The Boatman’s Daughter begins with an epigraph, taken from line two hundred and forty-three of The Tempest. If what’s past is truly prologue, then Shakespeare’s play undoubtedly proves to be the genesis of Andy Davidson’s second novel. But displaced to the bayous of the Deep South, with a gloss of supernatural horror, this tale of power and betrayal undergoes its own transformation, a mutation that seems less the work of charms and baseless visions than of some rough, unhallowed magic.
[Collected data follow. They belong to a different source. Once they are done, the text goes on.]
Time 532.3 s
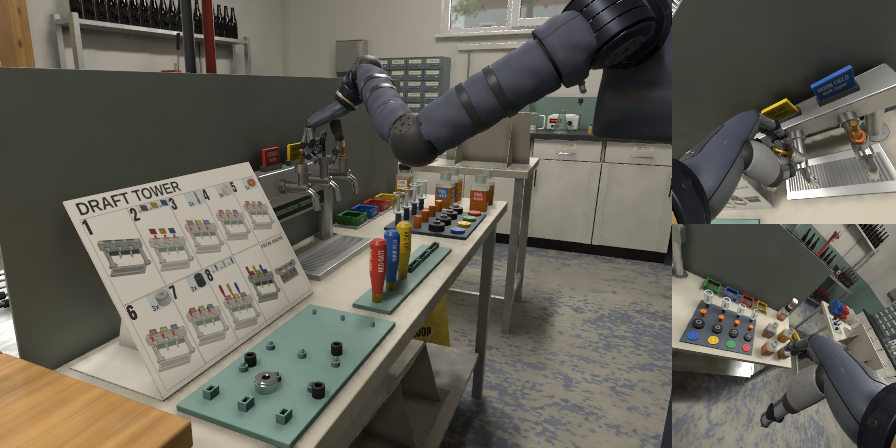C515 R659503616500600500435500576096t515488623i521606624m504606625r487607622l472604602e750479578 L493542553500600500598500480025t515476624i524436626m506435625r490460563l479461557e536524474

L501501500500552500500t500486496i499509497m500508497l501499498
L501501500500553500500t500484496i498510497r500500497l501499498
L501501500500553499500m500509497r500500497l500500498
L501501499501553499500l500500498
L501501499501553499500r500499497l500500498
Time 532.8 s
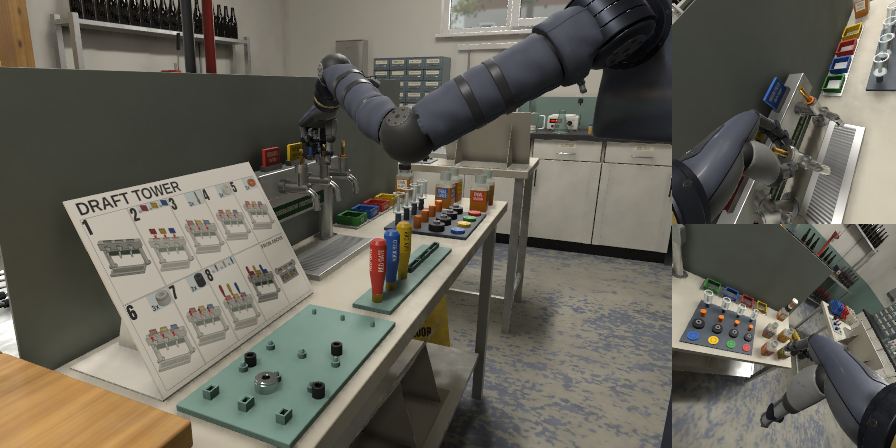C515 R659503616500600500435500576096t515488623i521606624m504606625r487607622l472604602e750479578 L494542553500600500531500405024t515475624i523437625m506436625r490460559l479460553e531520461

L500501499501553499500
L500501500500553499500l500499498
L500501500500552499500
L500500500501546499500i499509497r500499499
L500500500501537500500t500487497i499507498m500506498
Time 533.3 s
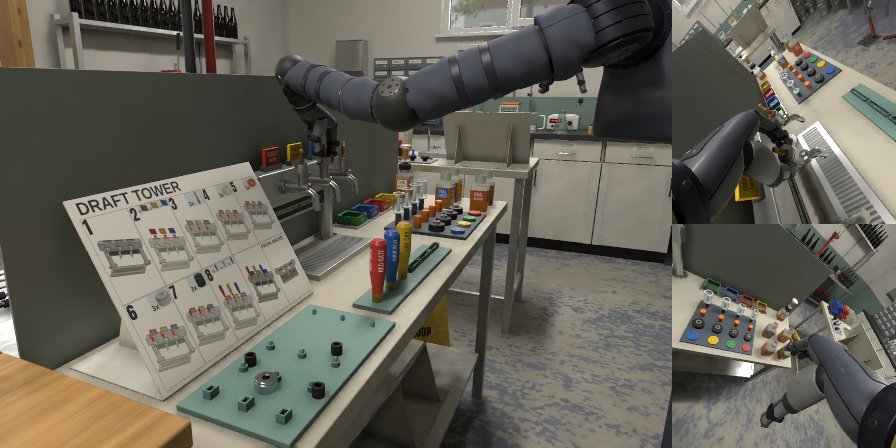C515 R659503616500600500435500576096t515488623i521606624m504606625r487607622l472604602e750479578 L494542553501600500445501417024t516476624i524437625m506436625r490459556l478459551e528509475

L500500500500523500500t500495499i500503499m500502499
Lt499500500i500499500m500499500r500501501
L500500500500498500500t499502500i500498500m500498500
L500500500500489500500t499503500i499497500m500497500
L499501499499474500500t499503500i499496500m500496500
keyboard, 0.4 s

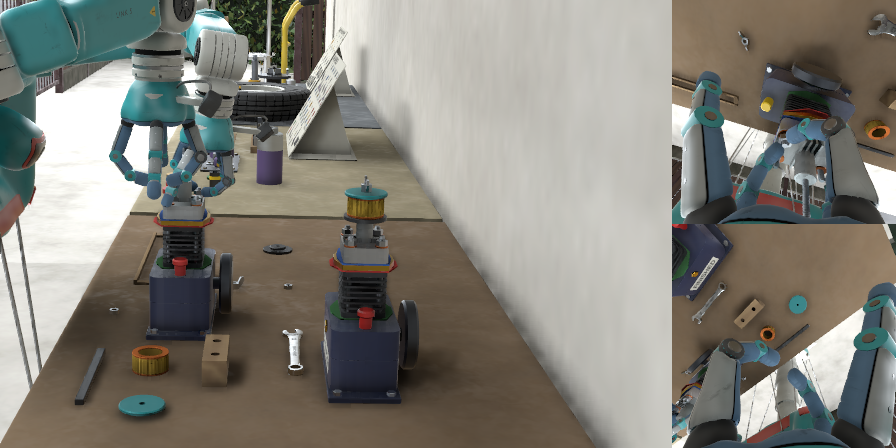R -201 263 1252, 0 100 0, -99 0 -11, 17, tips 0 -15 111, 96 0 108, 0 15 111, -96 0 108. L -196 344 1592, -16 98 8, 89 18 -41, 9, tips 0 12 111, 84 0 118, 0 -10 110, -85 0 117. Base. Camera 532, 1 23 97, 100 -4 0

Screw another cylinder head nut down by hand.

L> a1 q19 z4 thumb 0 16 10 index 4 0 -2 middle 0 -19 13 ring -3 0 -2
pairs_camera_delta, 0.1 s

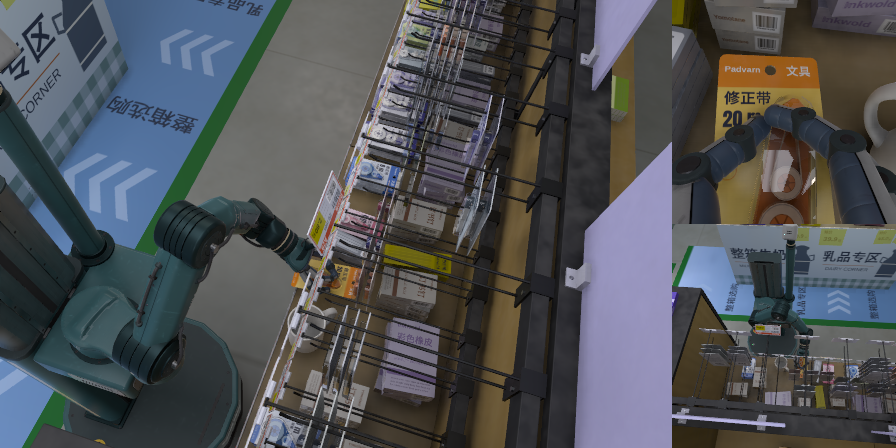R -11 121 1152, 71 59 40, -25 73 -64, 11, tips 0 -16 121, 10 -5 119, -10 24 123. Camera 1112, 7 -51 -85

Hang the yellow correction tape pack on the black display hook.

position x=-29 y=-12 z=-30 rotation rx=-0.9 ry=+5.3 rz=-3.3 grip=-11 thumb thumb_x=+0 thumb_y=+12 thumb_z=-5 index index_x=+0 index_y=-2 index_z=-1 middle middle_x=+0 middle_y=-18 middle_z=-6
Miranda Crabtree lives her life in the shadow of those who came before – from the mad preacher for whom she ferries illegal contraband, to her father, whose death hangs heavy on his daughter’s heart and memory as she undertakes the work that was once his, paying the debts that others have accrued over time. Her only joy comes in protecting an illicit, secret child hidden from the preacher and his followers, with the help of the witch Iskra. But as the bayou begins to shed its secrets, and the preacher tells Miranda that she will soon be undertaking her final run, multiple forces begin to close in on the life she, Iskra, and Littlefish have built together, including the grotesque figure of Charlie Riddle and a darker, even more sinister force beyond even the grasp of the preacher Billy Cotton and his band of followers. At the eye of the storm, Miranda must make a choice between her past and her future, between the devils she knows and the ones who bide their time in the bewitched depths of the bayou.
From the start, Davidson’s prose stands out for its eerie, dreamlike qualities. Much careful attention is given to building up a wild, almost apocalyptic landscape in which nature has begun its process of reclaiming much of the land. Thus the characters are situated, if not quite on a magical island, then within an environment that seems equally alienated from the modern world, if not more so. As an overwhelming, yet entirely apathetic force within the narrative, Davidson’s evocations of the natural world strengthen the story’s ties to its Shakespearean predecessor as well as drawing out its darker, more menacing aspects and contributing to the richly conjured setting of the southern marshlands.
Yet the overall narrative skews towards that of a supernatural thriller embellished with horror elements, a southern gothic tale adorned with anecdotes from Slavic folklore and the history of witchcraft. If there are scares to be found in these pages, they aren’t sudden or particularly shocking. Rather, they are infused into Davidson’ descriptions of the crumbling town with the Sabbath House at its heart, or implicit in the threat posed by Charlie Riddle, for example, or in the grotesque ritual magic enshrined within the mists rising from the Prosper river. The most harrowing – and gripping – scenes are those in which the mundane begins to blend morbidly with the supernatural, and in which Miranda faces these terrors alone.
To the Shakespeare reader, many of the characters will be recognisable: Miranda, Caliban, Sycorax are particularly pertinent, while the roles of Prospero, Ariel, and Antonio are parsed out differently among several characters. With characters such as Littlefish, in the role of Caliban, it feels as though their predecessors at times cast a longer shadow than the characters themselves. Although most of the players seem to exist in isolated states, with more time given to their introspections and personal perspectives than to scenes of dialogue and interaction, the dynamic between Miranda and Iskra is the most compelling, perhaps the most under-explored. But Miranda’s relationship with her father is the one that underpins much of the story, the obscure, tragic history that forms the prologue to Miranda’s own tale of growing to love and care for her adopted brother. And what makes the moments of gore and horror more poignant is this emotional underpinning, the sense of repressed grief that hangs over not only Miranda but also those around her. There’s a certain morbid nostalgia to Billy Cotton’s obsession with his dead wife’s tomb, in John Avery’s fading faith and in Iskra’s painful regrets. But if there’s one thing that runs strong throughout The Boatman’s Daughter it’s the theme of the sinister aspects of nostalgia, of old histories unearthed by the present, and the fear that our own personal histories may not always have been as we remember them.
If there are moments during The Boatman’s Daughter in which the magic sometimes feels jarringly at odds with the wider world and plot, then it’s the carefully crafted prose and the atmospheric setting that carries the story along. It may not be the future the Bard imagined for his penultimate work, but it’s one that makes for an enjoyable and surprisingly natural elaboration on the original, a thing of darkness that, like others of its kind, will insist on being acknowledged.
The Boatman’s Daughter by Andy Davidson is published by Titan Books.